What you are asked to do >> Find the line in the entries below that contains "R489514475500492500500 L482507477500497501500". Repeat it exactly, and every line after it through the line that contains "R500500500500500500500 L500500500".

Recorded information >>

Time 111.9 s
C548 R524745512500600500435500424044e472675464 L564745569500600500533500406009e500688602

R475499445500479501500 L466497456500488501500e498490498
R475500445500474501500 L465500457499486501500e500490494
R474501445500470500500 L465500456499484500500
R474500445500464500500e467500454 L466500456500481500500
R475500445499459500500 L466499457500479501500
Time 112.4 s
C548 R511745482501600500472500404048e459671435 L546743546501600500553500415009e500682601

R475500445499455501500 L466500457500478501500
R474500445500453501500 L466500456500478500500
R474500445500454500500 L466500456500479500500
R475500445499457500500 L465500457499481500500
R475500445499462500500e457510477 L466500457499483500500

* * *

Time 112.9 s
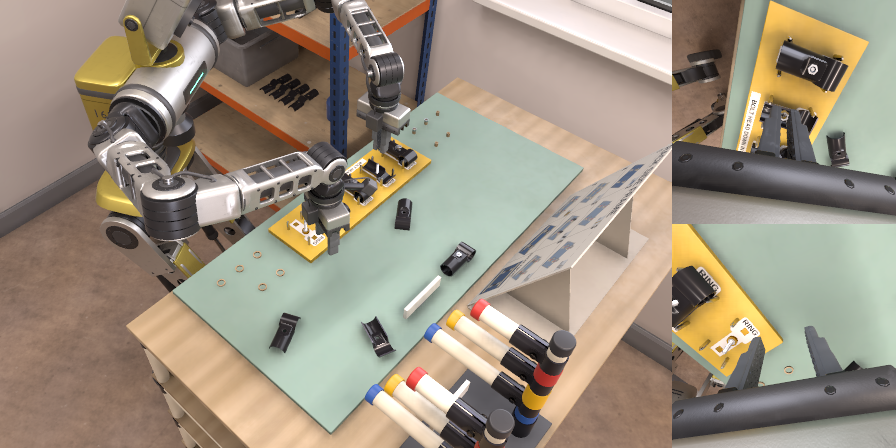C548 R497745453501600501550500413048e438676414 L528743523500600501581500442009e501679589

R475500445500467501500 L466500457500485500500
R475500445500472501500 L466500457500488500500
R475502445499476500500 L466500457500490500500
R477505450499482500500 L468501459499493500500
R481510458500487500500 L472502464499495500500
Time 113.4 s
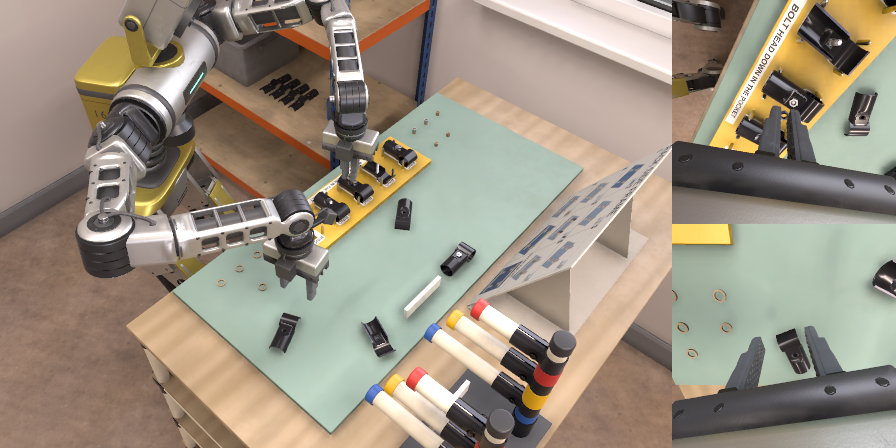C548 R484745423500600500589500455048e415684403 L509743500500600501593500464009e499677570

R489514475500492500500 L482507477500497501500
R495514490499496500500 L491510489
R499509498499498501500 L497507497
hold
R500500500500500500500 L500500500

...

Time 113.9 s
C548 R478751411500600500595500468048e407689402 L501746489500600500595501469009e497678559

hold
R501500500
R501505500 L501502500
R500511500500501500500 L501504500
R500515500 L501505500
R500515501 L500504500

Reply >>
R489514475500492500500 L482507477500497501500
R495514490499496500500 L491510489
R499509498499498501500 L497507497
hold
R500500500500500500500 L500500500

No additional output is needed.